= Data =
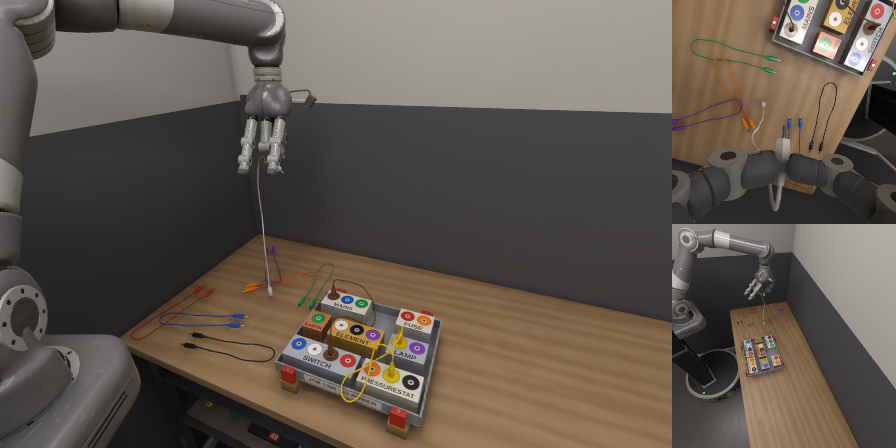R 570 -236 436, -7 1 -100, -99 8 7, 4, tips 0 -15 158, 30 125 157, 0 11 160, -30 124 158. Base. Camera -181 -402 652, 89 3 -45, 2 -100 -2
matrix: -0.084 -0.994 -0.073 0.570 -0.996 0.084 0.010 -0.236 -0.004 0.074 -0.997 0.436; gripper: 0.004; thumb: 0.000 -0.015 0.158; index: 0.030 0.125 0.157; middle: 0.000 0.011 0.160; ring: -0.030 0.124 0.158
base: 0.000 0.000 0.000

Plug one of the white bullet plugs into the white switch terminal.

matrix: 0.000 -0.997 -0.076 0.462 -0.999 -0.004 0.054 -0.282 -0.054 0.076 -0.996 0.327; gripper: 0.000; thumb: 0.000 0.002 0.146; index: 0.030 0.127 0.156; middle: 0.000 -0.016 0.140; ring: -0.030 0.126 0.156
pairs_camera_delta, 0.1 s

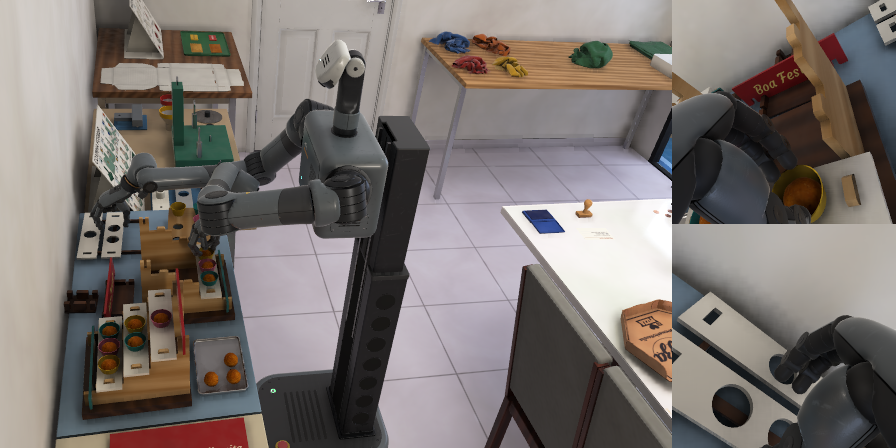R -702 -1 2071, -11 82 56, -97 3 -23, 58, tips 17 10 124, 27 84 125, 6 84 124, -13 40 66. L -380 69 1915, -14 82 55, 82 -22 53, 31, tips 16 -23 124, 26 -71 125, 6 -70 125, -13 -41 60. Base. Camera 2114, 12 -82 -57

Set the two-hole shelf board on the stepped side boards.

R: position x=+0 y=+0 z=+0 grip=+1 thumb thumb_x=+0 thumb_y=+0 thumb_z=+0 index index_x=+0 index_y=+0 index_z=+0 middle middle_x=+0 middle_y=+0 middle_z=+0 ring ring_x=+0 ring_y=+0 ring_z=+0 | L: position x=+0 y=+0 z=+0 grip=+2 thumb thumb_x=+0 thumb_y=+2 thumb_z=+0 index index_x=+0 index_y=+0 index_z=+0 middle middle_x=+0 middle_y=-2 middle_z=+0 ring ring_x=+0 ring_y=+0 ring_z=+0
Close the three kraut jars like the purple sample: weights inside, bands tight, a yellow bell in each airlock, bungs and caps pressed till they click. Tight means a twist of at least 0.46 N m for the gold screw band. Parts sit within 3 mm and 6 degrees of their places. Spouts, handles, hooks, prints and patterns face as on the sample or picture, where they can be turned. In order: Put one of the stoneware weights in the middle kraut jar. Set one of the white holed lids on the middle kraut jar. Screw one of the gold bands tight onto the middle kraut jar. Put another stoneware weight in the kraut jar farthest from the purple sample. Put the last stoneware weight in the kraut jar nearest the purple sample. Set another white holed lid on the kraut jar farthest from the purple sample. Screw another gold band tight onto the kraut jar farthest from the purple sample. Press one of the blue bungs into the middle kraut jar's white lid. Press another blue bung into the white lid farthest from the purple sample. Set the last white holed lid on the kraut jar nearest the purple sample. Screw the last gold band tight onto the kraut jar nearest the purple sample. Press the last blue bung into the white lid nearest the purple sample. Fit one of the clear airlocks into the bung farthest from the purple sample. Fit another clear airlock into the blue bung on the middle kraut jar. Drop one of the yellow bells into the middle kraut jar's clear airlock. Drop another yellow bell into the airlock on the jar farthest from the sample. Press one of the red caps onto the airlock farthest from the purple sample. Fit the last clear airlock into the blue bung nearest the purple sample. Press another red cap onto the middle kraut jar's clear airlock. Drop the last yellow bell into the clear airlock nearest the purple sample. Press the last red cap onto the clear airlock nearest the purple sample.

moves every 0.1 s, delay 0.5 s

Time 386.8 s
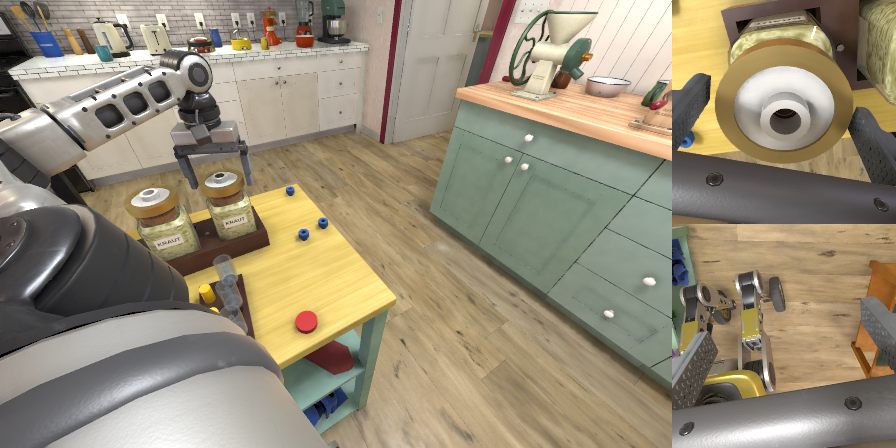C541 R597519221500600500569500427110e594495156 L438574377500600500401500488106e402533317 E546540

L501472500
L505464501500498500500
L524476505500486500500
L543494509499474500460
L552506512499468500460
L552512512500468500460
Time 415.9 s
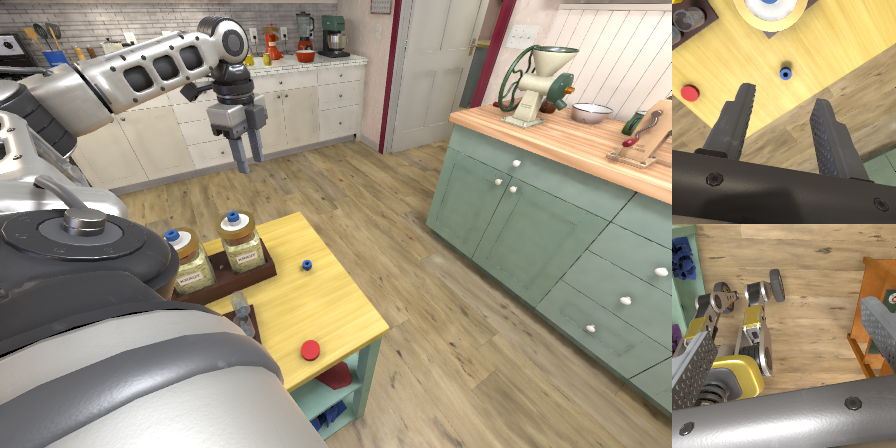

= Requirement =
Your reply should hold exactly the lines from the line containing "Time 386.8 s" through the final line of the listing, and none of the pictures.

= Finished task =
Time 386.8 s
C541 R597519221500600500569500427110e594495156 L438574377500600500401500488106e402533317 E546540

L501472500
L505464501500498500500
L524476505500486500500
L543494509499474500460
L552506512499468500460
L552512512500468500460
Time 415.9 s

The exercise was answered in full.